July 2015 Net Worth Update

Starting in April I decided I was going to proactively do at least one thing to better my personal finance situation at the most basic of levels.  This provides me the opportunity to get back to the roots regarding my personal finance situation.  It is easy to take your eye off the ball after running a PF blog for 8 years! In June The Wife and I did some number crunching and decided that we are not going to renew my dog’s pet insurance.

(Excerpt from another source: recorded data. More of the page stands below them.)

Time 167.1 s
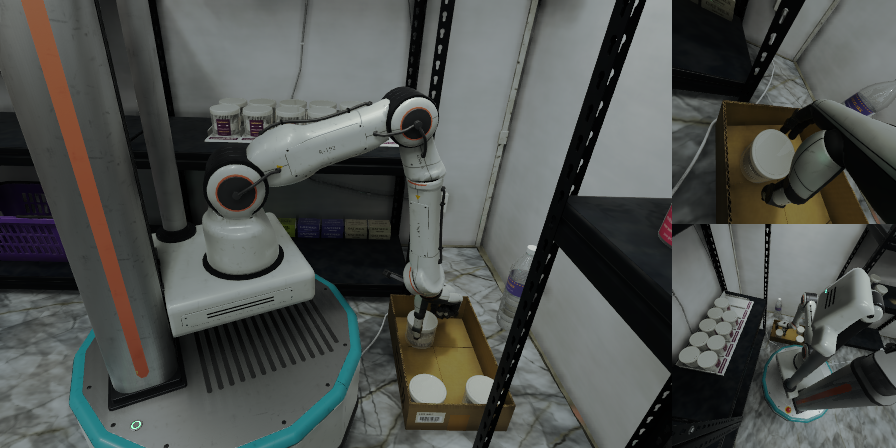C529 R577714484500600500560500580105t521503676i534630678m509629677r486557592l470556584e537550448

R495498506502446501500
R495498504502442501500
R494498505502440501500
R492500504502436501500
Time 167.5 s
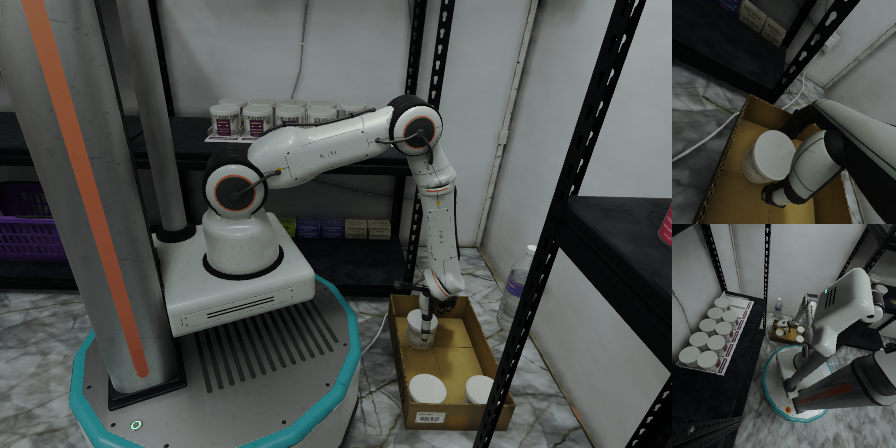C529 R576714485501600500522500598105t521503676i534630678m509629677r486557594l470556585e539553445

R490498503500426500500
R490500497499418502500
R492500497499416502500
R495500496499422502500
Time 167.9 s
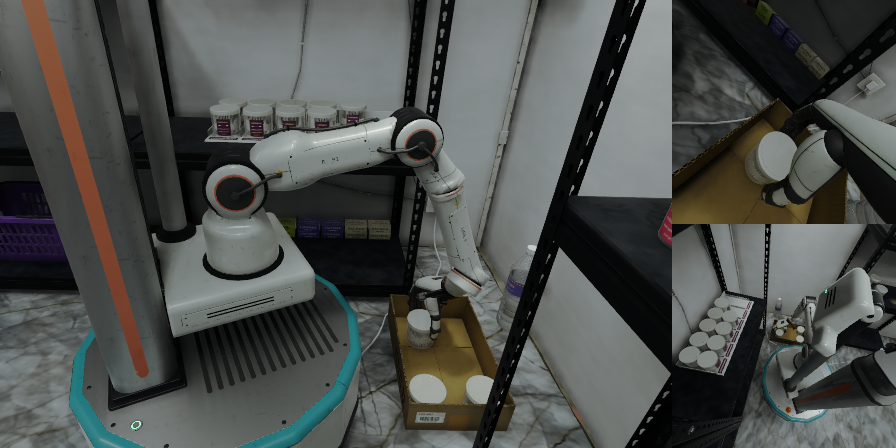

At the beginning of each month I calculate the increase or decrease in my net worth month over month and year to date.  I am not comfortable putting the actual number out on the internet for all to see, so what I did a few years ago was create my spreadsheet and zeroed out the net worth so that just the gain is being published.

Calculating my Net Worth

My Assets

  • My Cash Savings Accounts – I only really count my emergency savings since everything else is ear marked to be spent elsewhere.  This number was where I wanted it for about 18 months, but in April I had my daughter‘s Christening so I ate into this amount then as I started to build it back I had some house set backs.
  • My 401(k) – Just keep throwing part of my paycheck at my 401(k) even though I sort of hate my 401k.  For the past few months I have been buying and selling within this account…I just posted my actual returns from this pure market timing technique.
  • Random Non-Qualified Investment Accounts – This thing has TUMBLED but I am proud to announce I am DONE with gambling on penny stocks.  My gambling will be kept to casinos (and some of my holdings in my investment club).
  • Wife’s Non-Qualified Account – In this monthly post for the past few years I would lump this in with the random qualified accounts, but this is not how I kept my records.  So I have partitioned it out for future posts, and recaptured some Disney stock which was in a UTMA account for The Wife despite her being 34 years old.  The “recapture” created a noticeable big bump in November of last year.  In addition to her $DIS stock she owns 2 broad based index funds.
  • The Wife’s Roth IRA – This account only holds to 2 funds. An index fund of the market and a dividend paying fund.
  • My Dividend Investment Portfolio – Easily my favorite part of my financial empire hut.
  • Home Value – A lot of bloggers seem to stress over home value.  In my old place I just rounded to a number that I thought I’d sell for (I was off by less than 1%).  I am just going to keep using my purchase price for at least the next year or two.  No real reason to worry about it as I am not going anywhere any time soon.
  • My Traditional IRA – I was actively trading this account also, but I made the financial confession that I was speculating in some really shitty stocks.  Currently, I am buying well known names for this account ($HOG, $MSFT, $DIS). 

My Liabilities

  • My Mortgage – Every so often I think about putting money towards the mortgage but I always back off.
  • Law School debt – A while back I paid off the much smaller of the loans I have a while before this category makes any significant moves.
  • Credit Card debt – All at 0%

My Net Worth Growth

  • From May 2015 my net worth barely moved increased .10%
  • For 2015 my net worth has stayed relatively even at .36%

How was your month?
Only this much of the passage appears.